High Level Synthesis

Final

This assignment description is now complete. There could still be minor updates, which will be highlighted.

Follow the Spirit

Some screenshots may be taken on other versions of Vivado/Vitis or for other configurations. The instructions could also vary slightly depending on the exact design/configuration you follow - such as whether you have separate or combined designs with multiple coprocessors / interfacing method (DMA/FIFO). The spirit of the instructions remain the same. Understand the significance of each step rather than following it mechanically.

Introduction to High-level synthesis

High-level synthesis transforms C functions into hardware IPs.

HLS works fairly well for inner blocks with fairly data-oriented (resource-dominated) functionality without complicated control flow structures. Examples would be digital signal processing, arithmetic on matrices, etc where loops have data-independent exit conditions.

It is not very good for those outer blocks which typically involve complicated control structures (control dominated). HLS-based generation of a control-dominated circuit such as a microcontroller is a holy grail.

The HLS tool is temperamental - sometimes you get very good results, and sometimes you end up wondering what just happened. Sometimes even slight code changes that should have little/no functional relevance can produce substantially different hardware. Well, using an inherently sequential high-level language to produce inherently parallel hardware is challenging.

Not all C code can be synthesized. Anything that depends on a runtime environment would not work. An example would be dynamic memory allocation (no malloc). Keep in mind that the goal of HLS is not to create something which executes on a processor, it is to create a sort of a processor itself.

Creating an HLS-based design based on default options might not yield a good IP/hardware.
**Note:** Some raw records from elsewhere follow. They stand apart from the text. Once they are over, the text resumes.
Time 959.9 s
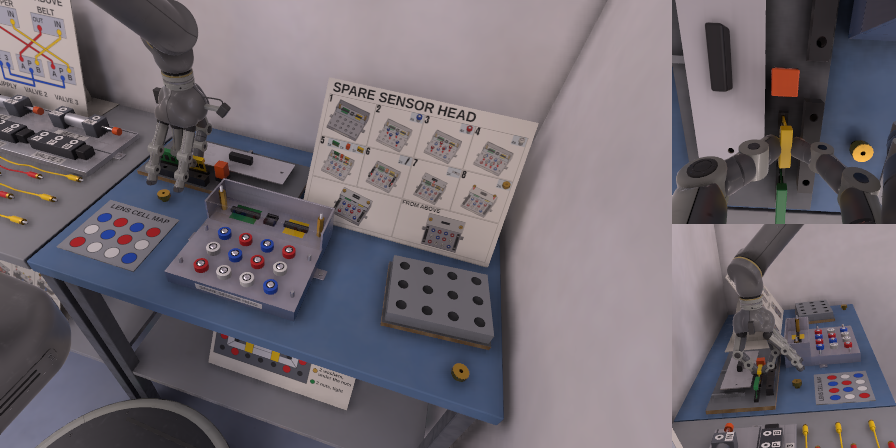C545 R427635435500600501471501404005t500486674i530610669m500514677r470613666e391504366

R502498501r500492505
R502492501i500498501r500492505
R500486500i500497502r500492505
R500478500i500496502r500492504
It will be kind of like going on an organized tour. You will get some feel of the place, you will have the bragging rights, but the experience is generally not so 'authentic'. You need to exert control of the hardware generated using various optimization directives as appropriate depending on the context, design requirements/ tradeoffs.

The accelerator IP that we create needs to be interfaced with the rest of the system (that you created in Assignment 1) for the processor to make it act as a coprocessor. The interface of the IP generated by the HLS can be

Register-based: The processor can read and write the registers within the coprocessor to write inputs/read outputs - each register has an address within the address space of the processor. The parameters and return values are mapped to these registers/addresses. For example, A is in the offset range 0xx to 0xyy - the actual address range is the base address of the coprocessor peripheral (assigned in Vivado under the address tab) + the offset. The coprocessor in this case has an AXI or AXI Lite interface which can be connected to the AXI bus of the system as a slave (similar to how the timer was connected in Assignment 1).
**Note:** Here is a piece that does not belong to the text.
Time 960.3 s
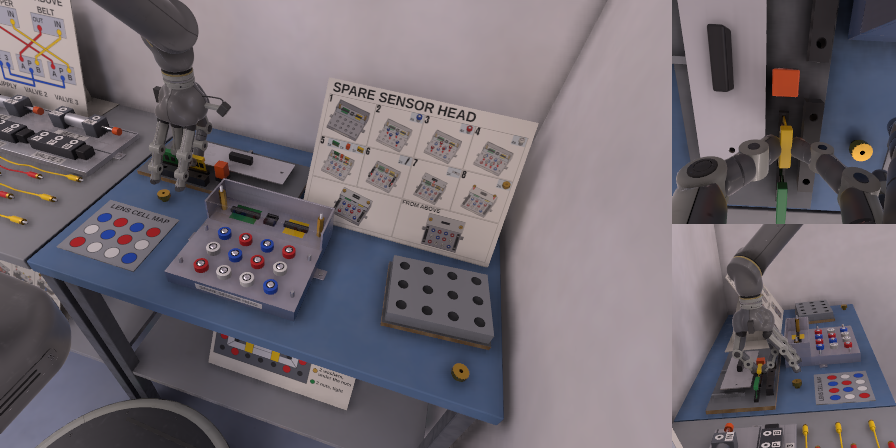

Stream-based: There are separate input and output streams through which the data is streamed in/out. There is no concept of addresses, and the meaning of the data is derived from the order of the data (and possibly some 'tags'). For example, the first 512 words correspond to A, the next 64 correspond to B, and so on. Please read the Introduction to AXI Stream page.

Memory-based: The co-processor reads inputs from / writes output to memory directly. For now, we will start with Stream-based which is perhaps the easiest to get started, and follows directly from the previous labs.

Assignment 4

The template files are here.

The assignment involves

1) Creating a stream-based coprocessor aka accelerator do matrix multiplication (RES=A*B/256) using HLS and integrating it into the system. The matrix multiplication problem is exactly the same as in Lab 2 and 3 (the part of your program to send the matrices A and B from PC can be commented out and the matrices can be hard-coded in your program for convenience), just that the coprocessor is now generated using HLS rather than HDL.

You should do coprocessor Interfacing using AXI DMA. AXI FIFO is a fall-back option, in case you have issues with DMA (and will result in some reduction in marks as you will not be able to use it with Pynq). Nevertheless, it might not be a bad idea to try it with FIFO first before venturing into DMA.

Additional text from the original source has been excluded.